Na edição deste ano d congresso Rio Oil & Gas – um dos mais importantes eventos do setor em escala global, organizado pelo Instituto Brasileiro de Petróleo e Gás (IBP) – o tema será tratado  em um painel especial:  “Diversidade e Liderança Feminina em Energia: Uma Questão de Estratégia, Mindset ou Protagonismo?”, em 3 de dezembro, a partir das 14h10.

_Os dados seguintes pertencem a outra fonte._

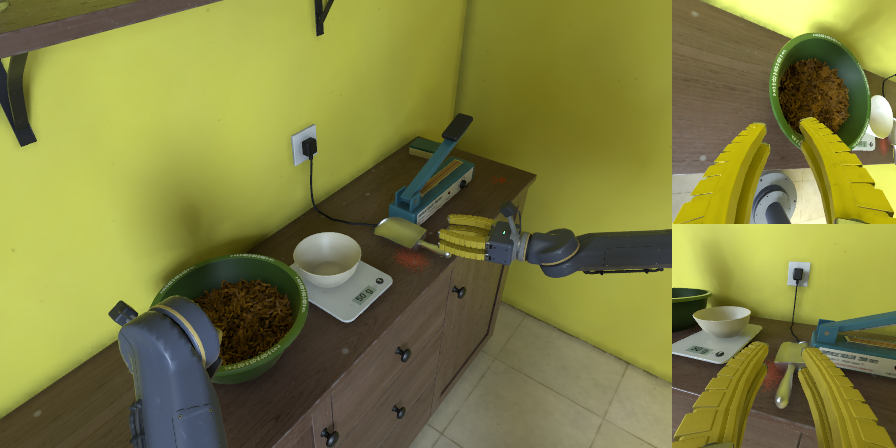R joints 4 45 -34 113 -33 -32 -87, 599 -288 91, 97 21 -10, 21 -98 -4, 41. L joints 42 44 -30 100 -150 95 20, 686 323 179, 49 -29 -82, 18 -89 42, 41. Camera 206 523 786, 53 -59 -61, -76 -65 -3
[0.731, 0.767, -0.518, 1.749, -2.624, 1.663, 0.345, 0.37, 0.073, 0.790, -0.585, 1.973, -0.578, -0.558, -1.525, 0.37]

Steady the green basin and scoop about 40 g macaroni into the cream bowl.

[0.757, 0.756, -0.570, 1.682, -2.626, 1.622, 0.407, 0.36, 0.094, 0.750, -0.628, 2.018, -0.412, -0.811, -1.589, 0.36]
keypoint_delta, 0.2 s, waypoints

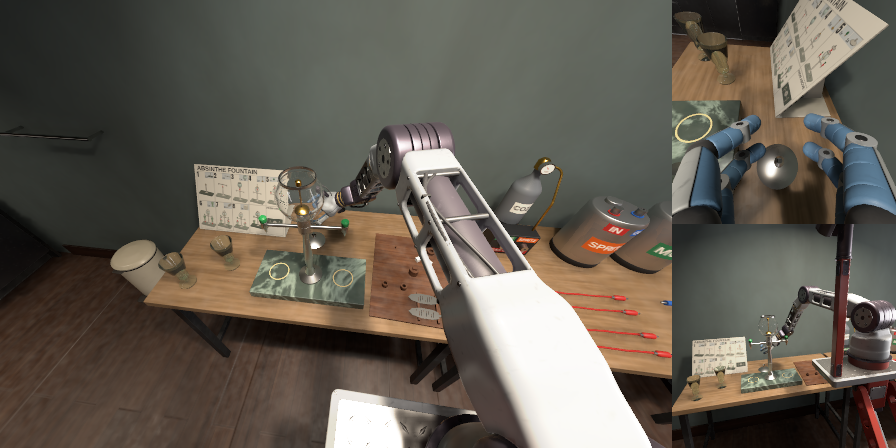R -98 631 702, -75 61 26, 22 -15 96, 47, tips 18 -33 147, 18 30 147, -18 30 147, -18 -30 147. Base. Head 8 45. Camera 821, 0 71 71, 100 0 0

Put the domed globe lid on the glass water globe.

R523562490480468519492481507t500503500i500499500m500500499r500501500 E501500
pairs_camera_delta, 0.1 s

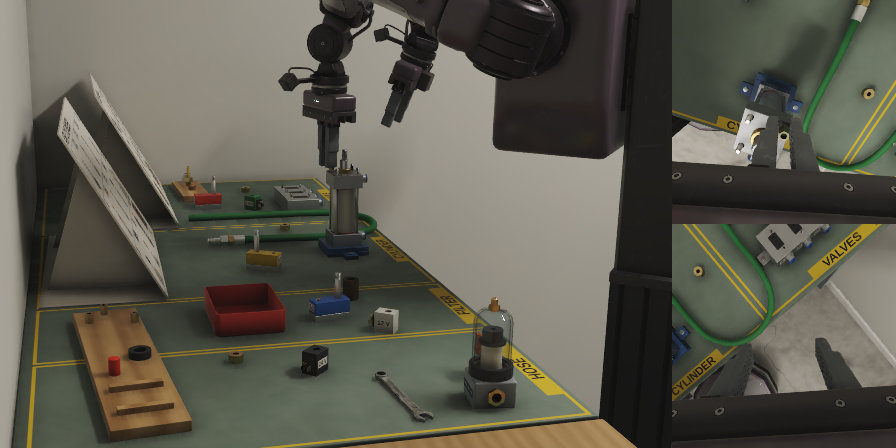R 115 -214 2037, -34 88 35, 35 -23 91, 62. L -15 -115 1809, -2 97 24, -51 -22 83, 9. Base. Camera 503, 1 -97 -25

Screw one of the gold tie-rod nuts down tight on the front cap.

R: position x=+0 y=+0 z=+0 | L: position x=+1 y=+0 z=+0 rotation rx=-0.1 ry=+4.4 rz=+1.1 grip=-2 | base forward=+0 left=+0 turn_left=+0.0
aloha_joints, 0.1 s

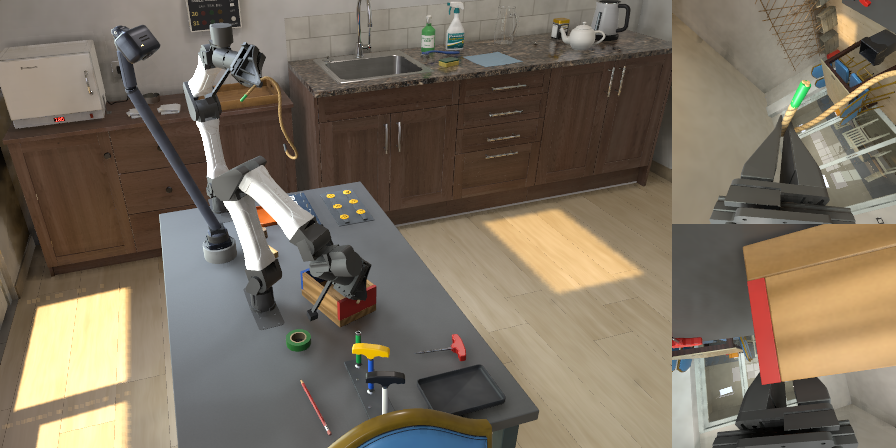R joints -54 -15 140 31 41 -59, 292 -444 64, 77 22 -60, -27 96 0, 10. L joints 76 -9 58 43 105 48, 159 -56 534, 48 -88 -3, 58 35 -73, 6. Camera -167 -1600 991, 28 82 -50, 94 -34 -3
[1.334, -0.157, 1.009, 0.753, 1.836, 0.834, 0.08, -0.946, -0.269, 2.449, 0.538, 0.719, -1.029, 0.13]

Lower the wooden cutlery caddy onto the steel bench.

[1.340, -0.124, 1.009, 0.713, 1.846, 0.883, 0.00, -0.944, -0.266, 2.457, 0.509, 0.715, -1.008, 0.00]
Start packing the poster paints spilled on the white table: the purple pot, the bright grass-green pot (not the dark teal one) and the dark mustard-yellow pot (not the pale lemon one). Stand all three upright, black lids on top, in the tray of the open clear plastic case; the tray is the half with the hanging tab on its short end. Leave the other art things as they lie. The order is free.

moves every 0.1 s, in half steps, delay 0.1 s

Cristina Pinho, diretora do IBP
Cristina Pinho: “As empresas de petróleo têm recebido mulheres, mas a redução acontece no afunilamento da ascensão” André Luiz Mello/Divulgação

Metas e mentoria como aliadas no combate à desigualdade de gênero

Além da pouca atratividade dos postos offshore, a executiva aponta para outra questão que é a história masculina do setor. “ Historicamente muitos homens entraram, a leva de mulheres no setor é mais recente”, diz. Há, portanto, uma tendência de viés inconsciente: quem já está no alto acaba trazendo para trabalhar pessoas com quem mais se identifica.

Nesse sentido, uma solução possível seriam programas de metas, que estabeleçam cotas para mulheres na liderança “ Um programa de meta de número de mulheres no C-level, que seja bem comunicado, é totalmente viável. Cada empresa tem que identificar onde está falhando”, diz.

Outra iniciativa com bons resultados é a mentoria para mulheres. O IBP, desde 2018, criou o Programa de Mentoria de Profissionais Mulheres da Indústria de Óleo & Gás, em parceria com a consultoria Global Lee Hecht Harrison (LHH). Em 2019, 22 potenciais gerentes tiveram mentoria com líderes mulheres de diferentes empresas do setor.

Para 2021, a novidade no programa chamado de l LIFE – Liderança Feminina em Energia -é que poderão haver mentores homens também e serão até 70 empresas participantes. “Esses homens que já ocupam postos de diretoria precisam ser sensibilizados em entender os problemas e demandas dessas jovens. Não se trata apenas de sororidade e networking feminino. A mudança só acontece se eles também perceberem valor”, diz.